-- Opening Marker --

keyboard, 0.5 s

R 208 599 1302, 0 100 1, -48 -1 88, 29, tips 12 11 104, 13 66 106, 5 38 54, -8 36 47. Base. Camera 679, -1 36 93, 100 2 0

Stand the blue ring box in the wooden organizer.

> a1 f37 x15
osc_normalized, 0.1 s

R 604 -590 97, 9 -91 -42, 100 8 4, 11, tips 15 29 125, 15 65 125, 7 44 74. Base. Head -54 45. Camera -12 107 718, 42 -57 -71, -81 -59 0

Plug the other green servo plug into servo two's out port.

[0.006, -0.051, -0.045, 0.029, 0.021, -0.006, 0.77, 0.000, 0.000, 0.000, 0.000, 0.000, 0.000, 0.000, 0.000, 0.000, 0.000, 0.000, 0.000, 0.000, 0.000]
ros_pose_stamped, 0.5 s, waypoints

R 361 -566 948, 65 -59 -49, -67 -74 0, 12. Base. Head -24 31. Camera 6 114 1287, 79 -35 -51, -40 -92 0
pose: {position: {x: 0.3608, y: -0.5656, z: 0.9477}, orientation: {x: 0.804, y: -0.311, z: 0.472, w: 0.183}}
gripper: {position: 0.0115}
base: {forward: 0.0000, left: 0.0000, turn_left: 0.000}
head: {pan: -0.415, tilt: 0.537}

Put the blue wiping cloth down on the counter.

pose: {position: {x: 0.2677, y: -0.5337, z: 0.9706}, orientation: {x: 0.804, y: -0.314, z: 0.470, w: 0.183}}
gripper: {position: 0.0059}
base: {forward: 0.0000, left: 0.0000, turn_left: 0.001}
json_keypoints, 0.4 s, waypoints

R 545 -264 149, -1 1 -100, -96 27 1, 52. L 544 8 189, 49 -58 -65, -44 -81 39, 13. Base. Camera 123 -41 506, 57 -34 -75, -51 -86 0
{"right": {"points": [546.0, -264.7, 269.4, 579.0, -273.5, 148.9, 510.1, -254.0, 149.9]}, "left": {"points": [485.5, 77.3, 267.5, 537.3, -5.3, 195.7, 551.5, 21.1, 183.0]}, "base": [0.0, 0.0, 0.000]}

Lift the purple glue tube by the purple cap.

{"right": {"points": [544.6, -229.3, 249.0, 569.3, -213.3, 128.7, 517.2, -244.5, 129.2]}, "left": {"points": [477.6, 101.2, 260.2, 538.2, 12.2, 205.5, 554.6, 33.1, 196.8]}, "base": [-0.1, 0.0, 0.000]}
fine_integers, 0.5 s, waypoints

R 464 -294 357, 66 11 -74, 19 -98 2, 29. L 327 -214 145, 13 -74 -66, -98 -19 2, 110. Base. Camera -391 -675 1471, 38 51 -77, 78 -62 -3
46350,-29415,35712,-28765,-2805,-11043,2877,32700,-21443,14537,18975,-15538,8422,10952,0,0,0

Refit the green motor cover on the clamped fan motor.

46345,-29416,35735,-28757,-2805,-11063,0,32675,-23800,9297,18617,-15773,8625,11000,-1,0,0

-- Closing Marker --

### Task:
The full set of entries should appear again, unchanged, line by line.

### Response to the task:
keyboard, 0.5 s

R 208 599 1302, 0 100 1, -48 -1 88, 29, tips 12 11 104, 13 66 106, 5 38 54, -8 36 47. Base. Camera 679, -1 36 93, 100 2 0

Stand the blue ring box in the wooden organizer.

> a1 f37 x15
osc_normalized, 0.1 s

R 604 -590 97, 9 -91 -42, 100 8 4, 11, tips 15 29 125, 15 65 125, 7 44 74. Base. Head -54 45. Camera -12 107 718, 42 -57 -71, -81 -59 0

Plug the other green servo plug into servo two's out port.

[0.006, -0.051, -0.045, 0.029, 0.021, -0.006, 0.77, 0.000, 0.000, 0.000, 0.000, 0.000, 0.000, 0.000, 0.000, 0.000, 0.000, 0.000, 0.000, 0.000, 0.000]
ros_pose_stamped, 0.5 s, waypoints

R 361 -566 948, 65 -59 -49, -67 -74 0, 12. Base. Head -24 31. Camera 6 114 1287, 79 -35 -51, -40 -92 0
pose: {position: {x: 0.3608, y: -0.5656, z: 0.9477}, orientation: {x: 0.804, y: -0.311, z: 0.472, w: 0.183}}
gripper: {position: 0.0115}
base: {forward: 0.0000, left: 0.0000, turn_left: 0.000}
head: {pan: -0.415, tilt: 0.537}

Put the blue wiping cloth down on the counter.

pose: {position: {x: 0.2677, y: -0.5337, z: 0.9706}, orientation: {x: 0.804, y: -0.314, z: 0.470, w: 0.183}}
gripper: {position: 0.0059}
base: {forward: 0.0000, left: 0.0000, turn_left: 0.001}
json_keypoints, 0.4 s, waypoints

R 545 -264 149, -1 1 -100, -96 27 1, 52. L 544 8 189, 49 -58 -65, -44 -81 39, 13. Base. Camera 123 -41 506, 57 -34 -75, -51 -86 0
{"right": {"points": [546.0, -264.7, 269.4, 579.0, -273.5, 148.9, 510.1, -254.0, 149.9]}, "left": {"points": [485.5, 77.3, 267.5, 537.3, -5.3, 195.7, 551.5, 21.1, 183.0]}, "base": [0.0, 0.0, 0.000]}

Lift the purple glue tube by the purple cap.

{"right": {"points": [544.6, -229.3, 249.0, 569.3, -213.3, 128.7, 517.2, -244.5, 129.2]}, "left": {"points": [477.6, 101.2, 260.2, 538.2, 12.2, 205.5, 554.6, 33.1, 196.8]}, "base": [-0.1, 0.0, 0.000]}
fine_integers, 0.5 s, waypoints

R 464 -294 357, 66 11 -74, 19 -98 2, 29. L 327 -214 145, 13 -74 -66, -98 -19 2, 110. Base. Camera -391 -675 1471, 38 51 -77, 78 -62 -3
46350,-29415,35712,-28765,-2805,-11043,2877,32700,-21443,14537,18975,-15538,8422,10952,0,0,0

Refit the green motor cover on the clamped fan motor.

46345,-29416,35735,-28757,-2805,-11063,0,32675,-23800,9297,18617,-15773,8625,11000,-1,0,0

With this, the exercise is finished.